UW-Milwaukee: Sustainability activist Winona LaDuke visits

CONTACT: Deanna Alba, (414) 229-2923, dsalba@uwm.edu 

MILWAUKEE – Sustainability activist Winona LaDuke is leading a grassroots charge to establish the country’s next energy economy.

The UWM College of Letters & Science hosts a talk by LaDuke April 11 at the annual Dean’s Distinguished Lecture in the Humanities. Her talk, “The Next Energy Economy: Grassroots Strategies to Mitigate Global Climate Change and How We Move Ahead,” will explore some of the solar, wind and localized food production projects taking place on the White Earth reservation in northern Minnesota.

This event, held in room 131 of Merrill Hall, 2512 E. Hartford Avenue, is free and open to the public. A 6 p.m. reception precedes the lecture, which begins at 6:30 p.m.

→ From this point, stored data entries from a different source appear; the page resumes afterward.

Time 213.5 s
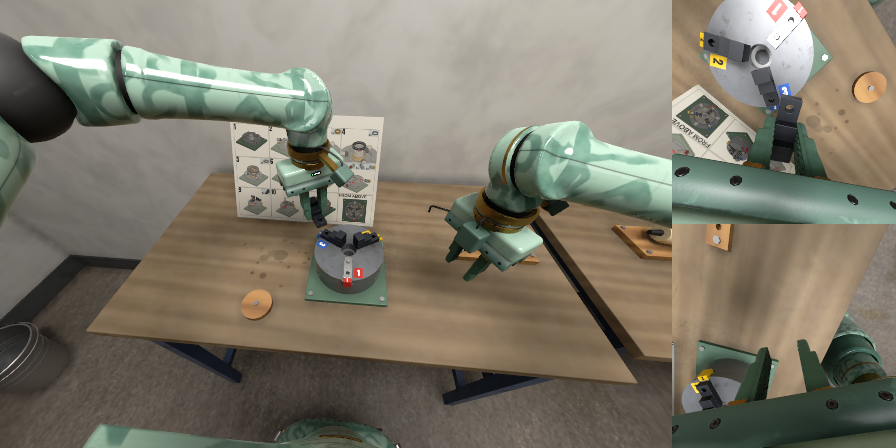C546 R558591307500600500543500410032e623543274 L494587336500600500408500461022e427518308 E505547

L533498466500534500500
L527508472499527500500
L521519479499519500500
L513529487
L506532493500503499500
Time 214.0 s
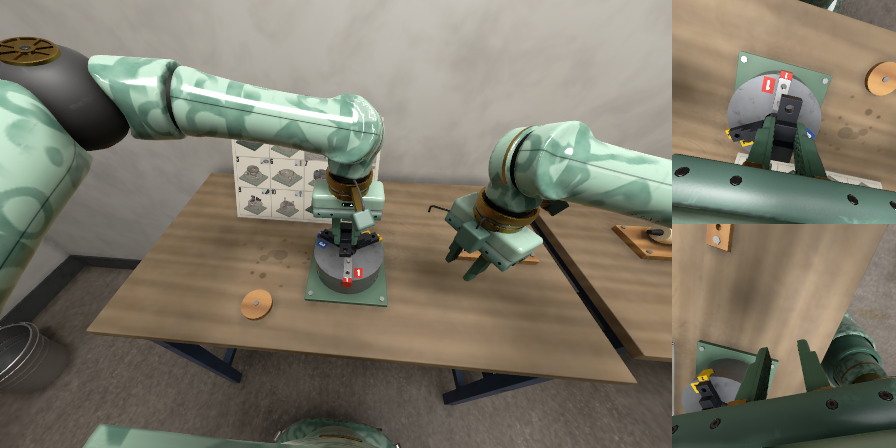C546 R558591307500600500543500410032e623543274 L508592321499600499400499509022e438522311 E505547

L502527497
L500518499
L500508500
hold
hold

LaDuke lives and works on the White Earth reservation, where she is promoting sustainable development of renewable energy and food systems. The two-time vice-presidential candidate with Ralph Nader for the Green Party is also the founder of the White Earth Land Recovery Project, one of the largest reservation-based nonprofit organizations in the country.

As program director of Honor the Earth, she works nationally and internationally on the issues of climate change, renewable energy and environmental justice with indigenous communities. 

In 2007, LaDuke was inducted into the National Women’s Hall of Fame, and in 1994, she was nominated by Timemagazine as one of America’s 50 most promising leaders under 40. She has been awarded the Thomas Merton Award in 1996, Ms.Woman of the Year, and the Reebok Human Rights Award. The White Earth Land Recovery Project has won many awards – including the prestigious 2003 International Slow Food Award for Biodiversity, recognizing the organization’s work to protect wild rice from patenting and genetic engineering.

A graduate of Harvard and Antioch universities, she has written extensively on Native American and environmental issues. She is a former board member of Greenpeace USA and is presently an advisory board member for the Trust for Public Lands Native Lands Program as well as a board member of the Christensen Fund. She has written five books, including “Recovering the Sacred” and “Last Standing Woman.”

 
About UWM
Recognized as one of the nation’s 130 top research universities, UW-Milwaukee provides a world-class education to 27,500 students from 91 countries on a budget of $689 million. Its 15 schools and colleges include Wisconsin’s only schools of architecture, freshwater sciences and public health, and it is a leading educator of nurses and teachers. UW-Milwaukee partners with leading companies to conduct joint research, offer student internships and serve as an economic engine for southeastern Wisconsin. The Princeton Review named UW-Milwaukee a 2019 “Best Midwestern” university based on overall academic excellence and student reviews, and the Sierra Club has recognized it as Wisconsin’s leading sustainable university.